David Leitch has had ups and downs since co-directing John Wick a decade ago.
While he's always been an incredibly talented action filmmaker, courtesy of his background as a stunt performer and coordinator, his apparent passion for mixing action and comedy hasn't always served him well. Deadpool 2 and Bullet Train both shortchange the action for comedy that's often just as likely to cause groans as laughter, but with The Fall Guy, Leitch has found the perfect balance of humor, hits, and heart.
Maybe that's because The Fall Guy is a movie about a stuntman, maybe not. Either way, there's a sense of joy and love for filmmaking broadly and the people who make movie magic possible in The Fall Guy that invites viewers to feel like a part of that joyous experience.
It certainly helps that Ryan Gosling, as stuntman Colt, and Emily Blunt, as director and love-interest Jody, immediately assure audiences they're in good hands with some delightful movie star banter in the first five minutes, setting up the rom-com plot of a film that could be overly complicated if it weren't so fun.
The larger plot includes a dead body and, as the title implies, a frame job that Colt has to investigate and battle his way to the bottom of before clearing his name. Surprisingly, the frame aspect doesn't come in until halfway through or later, which allows the front half of the movie to focus on building the connection between Gosling and Blunt before moving into more action-forward territory.
That's not to say there are distinct romantic-comedy and action movie halves of The Fall Guy.
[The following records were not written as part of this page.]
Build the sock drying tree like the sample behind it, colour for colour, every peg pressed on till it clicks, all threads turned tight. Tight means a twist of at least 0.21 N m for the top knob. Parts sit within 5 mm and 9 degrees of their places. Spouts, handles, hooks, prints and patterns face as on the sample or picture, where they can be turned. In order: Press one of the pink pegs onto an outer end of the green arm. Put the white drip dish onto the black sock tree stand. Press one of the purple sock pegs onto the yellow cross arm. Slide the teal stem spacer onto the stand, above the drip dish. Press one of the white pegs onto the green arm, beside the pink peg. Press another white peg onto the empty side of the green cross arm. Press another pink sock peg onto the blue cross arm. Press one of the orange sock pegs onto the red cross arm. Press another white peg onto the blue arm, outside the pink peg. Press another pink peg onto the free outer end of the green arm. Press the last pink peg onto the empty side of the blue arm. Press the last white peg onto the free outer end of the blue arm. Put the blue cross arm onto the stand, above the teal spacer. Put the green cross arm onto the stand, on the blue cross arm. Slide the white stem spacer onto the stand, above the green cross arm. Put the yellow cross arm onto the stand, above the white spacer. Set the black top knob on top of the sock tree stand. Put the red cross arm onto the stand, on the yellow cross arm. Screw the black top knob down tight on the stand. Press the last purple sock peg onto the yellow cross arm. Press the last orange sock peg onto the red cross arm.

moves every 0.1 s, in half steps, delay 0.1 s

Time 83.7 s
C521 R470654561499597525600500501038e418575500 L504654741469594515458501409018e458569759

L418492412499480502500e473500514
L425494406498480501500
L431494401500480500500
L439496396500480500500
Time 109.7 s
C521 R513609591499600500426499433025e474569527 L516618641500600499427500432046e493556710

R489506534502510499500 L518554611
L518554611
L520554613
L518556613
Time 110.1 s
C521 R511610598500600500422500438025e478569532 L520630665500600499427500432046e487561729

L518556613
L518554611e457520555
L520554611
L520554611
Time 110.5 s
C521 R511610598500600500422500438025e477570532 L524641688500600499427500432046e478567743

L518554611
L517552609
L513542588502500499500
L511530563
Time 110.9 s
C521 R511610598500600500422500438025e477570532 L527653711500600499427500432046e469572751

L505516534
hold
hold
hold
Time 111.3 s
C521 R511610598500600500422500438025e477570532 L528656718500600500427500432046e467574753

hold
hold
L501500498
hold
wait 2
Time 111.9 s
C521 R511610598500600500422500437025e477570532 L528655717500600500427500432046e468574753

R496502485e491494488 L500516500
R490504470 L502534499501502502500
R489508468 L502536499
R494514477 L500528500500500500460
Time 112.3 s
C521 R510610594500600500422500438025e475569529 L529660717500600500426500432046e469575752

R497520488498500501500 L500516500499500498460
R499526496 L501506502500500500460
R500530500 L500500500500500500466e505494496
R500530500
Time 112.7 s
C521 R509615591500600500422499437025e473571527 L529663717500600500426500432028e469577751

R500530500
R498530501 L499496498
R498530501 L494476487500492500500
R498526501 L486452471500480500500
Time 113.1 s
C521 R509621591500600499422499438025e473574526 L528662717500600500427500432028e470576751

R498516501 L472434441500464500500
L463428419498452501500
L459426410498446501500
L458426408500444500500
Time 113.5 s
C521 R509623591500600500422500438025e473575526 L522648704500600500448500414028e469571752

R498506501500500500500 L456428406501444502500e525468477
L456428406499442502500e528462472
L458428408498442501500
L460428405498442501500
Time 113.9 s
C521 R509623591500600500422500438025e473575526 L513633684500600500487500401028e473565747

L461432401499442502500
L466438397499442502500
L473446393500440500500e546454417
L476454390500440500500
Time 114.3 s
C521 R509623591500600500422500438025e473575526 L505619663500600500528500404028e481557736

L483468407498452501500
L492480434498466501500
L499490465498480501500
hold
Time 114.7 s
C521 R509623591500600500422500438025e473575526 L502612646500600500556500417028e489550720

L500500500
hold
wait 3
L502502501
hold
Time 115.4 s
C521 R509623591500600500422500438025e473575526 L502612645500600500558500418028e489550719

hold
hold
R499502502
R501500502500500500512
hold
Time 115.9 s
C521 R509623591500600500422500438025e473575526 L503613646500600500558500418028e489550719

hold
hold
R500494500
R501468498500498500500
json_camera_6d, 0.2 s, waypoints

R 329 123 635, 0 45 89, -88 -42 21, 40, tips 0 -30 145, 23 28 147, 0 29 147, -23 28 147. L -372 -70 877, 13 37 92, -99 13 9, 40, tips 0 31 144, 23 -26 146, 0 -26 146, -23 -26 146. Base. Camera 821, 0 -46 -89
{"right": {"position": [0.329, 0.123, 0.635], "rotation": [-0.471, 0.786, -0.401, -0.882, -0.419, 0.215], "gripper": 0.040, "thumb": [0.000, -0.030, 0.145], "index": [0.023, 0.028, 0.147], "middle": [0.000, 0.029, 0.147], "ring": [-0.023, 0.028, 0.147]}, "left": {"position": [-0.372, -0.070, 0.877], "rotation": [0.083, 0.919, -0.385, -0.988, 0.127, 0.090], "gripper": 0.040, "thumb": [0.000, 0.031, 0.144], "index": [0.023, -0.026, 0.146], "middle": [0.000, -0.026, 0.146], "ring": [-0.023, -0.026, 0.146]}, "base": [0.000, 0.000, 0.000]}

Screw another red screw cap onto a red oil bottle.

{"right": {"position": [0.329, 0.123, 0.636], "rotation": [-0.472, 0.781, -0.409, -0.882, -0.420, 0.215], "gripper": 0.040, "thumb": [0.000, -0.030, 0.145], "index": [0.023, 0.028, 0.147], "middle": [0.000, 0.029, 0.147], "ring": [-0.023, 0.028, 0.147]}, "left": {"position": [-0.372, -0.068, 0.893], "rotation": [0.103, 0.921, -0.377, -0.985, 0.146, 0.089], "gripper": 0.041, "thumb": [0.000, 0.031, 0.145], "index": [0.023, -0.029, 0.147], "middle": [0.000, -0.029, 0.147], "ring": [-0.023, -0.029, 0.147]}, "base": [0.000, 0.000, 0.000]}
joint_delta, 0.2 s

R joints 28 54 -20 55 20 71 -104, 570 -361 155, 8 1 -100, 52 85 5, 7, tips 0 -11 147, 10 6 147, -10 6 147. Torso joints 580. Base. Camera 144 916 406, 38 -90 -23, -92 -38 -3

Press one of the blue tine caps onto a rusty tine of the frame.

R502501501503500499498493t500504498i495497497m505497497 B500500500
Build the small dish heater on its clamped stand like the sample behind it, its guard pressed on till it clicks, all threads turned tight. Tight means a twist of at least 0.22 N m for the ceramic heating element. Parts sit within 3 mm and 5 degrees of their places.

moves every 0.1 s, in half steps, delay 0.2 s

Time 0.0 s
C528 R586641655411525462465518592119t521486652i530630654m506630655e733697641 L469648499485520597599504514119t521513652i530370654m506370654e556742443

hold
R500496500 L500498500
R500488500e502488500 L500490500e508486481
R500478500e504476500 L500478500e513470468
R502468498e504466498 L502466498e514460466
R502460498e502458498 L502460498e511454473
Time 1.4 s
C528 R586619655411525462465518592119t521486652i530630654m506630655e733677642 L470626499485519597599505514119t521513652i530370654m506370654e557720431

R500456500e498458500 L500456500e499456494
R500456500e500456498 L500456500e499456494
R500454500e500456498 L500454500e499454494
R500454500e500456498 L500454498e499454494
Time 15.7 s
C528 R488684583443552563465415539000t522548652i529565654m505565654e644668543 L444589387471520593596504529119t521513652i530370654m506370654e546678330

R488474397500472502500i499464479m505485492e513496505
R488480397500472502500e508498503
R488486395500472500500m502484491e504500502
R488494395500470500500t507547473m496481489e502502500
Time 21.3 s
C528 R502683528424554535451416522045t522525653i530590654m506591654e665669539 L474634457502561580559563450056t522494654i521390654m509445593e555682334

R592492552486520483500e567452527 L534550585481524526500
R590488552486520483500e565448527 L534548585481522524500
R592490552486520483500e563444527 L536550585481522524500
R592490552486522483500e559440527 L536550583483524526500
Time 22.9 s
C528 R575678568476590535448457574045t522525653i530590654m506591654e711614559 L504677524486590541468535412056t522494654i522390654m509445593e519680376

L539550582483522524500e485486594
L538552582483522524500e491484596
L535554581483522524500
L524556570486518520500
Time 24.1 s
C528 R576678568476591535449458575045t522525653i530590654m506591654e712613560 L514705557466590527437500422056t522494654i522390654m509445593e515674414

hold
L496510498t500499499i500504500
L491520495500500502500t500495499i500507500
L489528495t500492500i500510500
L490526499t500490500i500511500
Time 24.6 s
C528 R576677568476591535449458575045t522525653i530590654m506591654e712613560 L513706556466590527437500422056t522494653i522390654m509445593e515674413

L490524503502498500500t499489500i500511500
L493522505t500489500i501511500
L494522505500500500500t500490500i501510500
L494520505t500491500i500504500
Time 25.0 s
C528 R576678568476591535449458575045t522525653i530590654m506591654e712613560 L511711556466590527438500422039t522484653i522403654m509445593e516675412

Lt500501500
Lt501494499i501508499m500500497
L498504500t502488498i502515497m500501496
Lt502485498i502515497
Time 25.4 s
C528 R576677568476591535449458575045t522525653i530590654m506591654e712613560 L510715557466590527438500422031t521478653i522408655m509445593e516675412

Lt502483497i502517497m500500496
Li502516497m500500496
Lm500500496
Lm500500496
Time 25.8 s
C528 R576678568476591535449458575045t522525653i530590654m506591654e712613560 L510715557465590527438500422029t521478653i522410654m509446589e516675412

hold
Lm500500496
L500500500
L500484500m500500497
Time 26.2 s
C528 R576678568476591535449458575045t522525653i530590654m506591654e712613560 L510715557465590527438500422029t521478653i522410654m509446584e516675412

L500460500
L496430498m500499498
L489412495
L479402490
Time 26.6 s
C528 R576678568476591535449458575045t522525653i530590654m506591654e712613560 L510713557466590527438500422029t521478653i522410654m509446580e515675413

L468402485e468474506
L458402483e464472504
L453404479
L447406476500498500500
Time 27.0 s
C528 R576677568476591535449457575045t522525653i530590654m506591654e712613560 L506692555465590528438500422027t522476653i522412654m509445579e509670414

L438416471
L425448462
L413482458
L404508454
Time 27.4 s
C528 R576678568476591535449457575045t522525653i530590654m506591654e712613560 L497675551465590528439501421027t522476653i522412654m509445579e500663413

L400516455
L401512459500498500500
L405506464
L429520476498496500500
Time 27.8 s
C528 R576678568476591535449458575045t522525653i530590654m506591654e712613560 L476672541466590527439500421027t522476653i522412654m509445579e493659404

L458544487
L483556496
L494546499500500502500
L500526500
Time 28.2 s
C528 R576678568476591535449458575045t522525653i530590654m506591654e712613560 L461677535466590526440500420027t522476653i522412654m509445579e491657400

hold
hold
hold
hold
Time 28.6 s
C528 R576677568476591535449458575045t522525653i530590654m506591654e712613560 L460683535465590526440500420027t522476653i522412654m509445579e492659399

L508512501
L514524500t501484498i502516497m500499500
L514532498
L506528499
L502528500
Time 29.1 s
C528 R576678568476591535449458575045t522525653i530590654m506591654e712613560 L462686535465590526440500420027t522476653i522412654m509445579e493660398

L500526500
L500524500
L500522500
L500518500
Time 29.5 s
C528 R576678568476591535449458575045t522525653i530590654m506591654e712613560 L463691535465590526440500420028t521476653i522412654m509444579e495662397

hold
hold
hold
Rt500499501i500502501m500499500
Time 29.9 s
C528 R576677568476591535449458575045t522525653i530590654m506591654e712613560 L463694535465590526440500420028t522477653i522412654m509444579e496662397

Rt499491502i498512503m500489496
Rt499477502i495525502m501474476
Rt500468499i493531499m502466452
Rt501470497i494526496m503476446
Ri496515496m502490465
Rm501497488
There are set pieces throughout, sometimes in the context of making the film within the film (a space-western called Metalstorm that looks like a slightly dialed up version of Zack Snyder's Rebel Moon), sometimes in the context of the mystery plot.
It doesn't really matter, as the stakes in this action-comedy make all the violence feel light. Which means it's just as much fun to watch a world-record setting car roll as part of making Metalstorm as it is to see Colt in a life and death battle with gun-toting villains.
That lightness doesn't mean there's a sameness to the action scenes, though. Each feels distinct thanks to the variety of weapons, settings, and, in one instance, pharmacological state of our protagonist.
During a club scene, Gosling is drugged and the film shifts into a slow-motion heavy form that offers up cartoonish sparks whenever a blow lands; it's a creative way to build on an action movie staple without simply being another version of that staple. At one point, a chase involving a garbage truck feels like Leitch and co making a case for why there needs to be a Best Stunts Oscar. Toward the end, a scene seems to ask why we never got "Emily Blunt action star" after the release of Edge of Tomorrow.
The jokes are also refreshingly diverse. There are laugh out loud funny throwaway lines, the simplicity of perfectly timed and delivered lines, and a series of visual gags that often go unremarked upon. Albeit one visual that arguably goes too remarked upon is a split screen sequence during which Blunt and Gosling discuss the split screen's metaphoric potential.
But it's just as easy to argue that the conversation, which serves as an indirect discussion of the leads' relationship, is a way of welcoming general audiences to appreciate something that some may think is basic. It's one of a few meta jokes in the film that skirt playing as too winking, but land because, unlike Deadpool 2, they aren't ironically distanced.
None of The Fall Guy is ironic. It's a love letter to stunts and all the people who make them happen that's earnest without falling into cliché, a romantic comedy with two movie stars in their forties at their most charming, and an action movie explicitly dedicated to wowing its audience. I don't know that I've ever seen a more successful four-quadrant blockbuster and I hope it ushers in more perfectly pitched action comedies from Leitch.